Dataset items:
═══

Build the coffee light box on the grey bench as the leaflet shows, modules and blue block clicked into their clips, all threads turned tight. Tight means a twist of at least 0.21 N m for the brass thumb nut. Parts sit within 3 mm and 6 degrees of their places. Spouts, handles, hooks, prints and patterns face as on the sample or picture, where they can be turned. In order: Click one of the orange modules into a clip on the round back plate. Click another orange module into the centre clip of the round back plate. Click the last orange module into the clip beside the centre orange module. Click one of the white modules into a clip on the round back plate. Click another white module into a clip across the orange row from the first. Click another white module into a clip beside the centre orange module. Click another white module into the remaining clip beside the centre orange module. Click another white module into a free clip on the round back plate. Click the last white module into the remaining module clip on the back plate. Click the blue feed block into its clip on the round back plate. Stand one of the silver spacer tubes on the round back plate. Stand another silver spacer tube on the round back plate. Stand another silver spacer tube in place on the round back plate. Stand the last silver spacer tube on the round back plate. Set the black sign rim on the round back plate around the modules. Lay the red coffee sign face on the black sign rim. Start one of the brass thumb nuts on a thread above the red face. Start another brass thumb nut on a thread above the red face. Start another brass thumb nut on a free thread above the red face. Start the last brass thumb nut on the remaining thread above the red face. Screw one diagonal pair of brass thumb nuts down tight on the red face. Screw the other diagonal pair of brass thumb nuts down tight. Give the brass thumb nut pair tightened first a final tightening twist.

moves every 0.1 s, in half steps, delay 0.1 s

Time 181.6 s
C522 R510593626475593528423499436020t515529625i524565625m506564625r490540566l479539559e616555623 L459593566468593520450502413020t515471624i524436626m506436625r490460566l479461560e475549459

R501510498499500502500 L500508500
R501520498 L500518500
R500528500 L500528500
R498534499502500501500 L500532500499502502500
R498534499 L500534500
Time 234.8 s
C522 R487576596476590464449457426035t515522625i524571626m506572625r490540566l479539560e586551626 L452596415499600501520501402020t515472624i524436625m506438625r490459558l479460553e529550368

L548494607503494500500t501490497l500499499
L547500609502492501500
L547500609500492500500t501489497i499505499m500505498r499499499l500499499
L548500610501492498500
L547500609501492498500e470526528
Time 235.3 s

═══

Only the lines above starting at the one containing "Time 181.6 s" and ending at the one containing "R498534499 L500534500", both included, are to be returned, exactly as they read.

Time 181.6 s
C522 R510593626475593528423499436020t515529625i524565625m506564625r490540566l479539559e616555623 L459593566468593520450502413020t515471624i524436626m506436625r490460566l479461560e475549459

R501510498499500502500 L500508500
R501520498 L500518500
R500528500 L500528500
R498534499502500501500 L500532500499502502500
R498534499 L500534500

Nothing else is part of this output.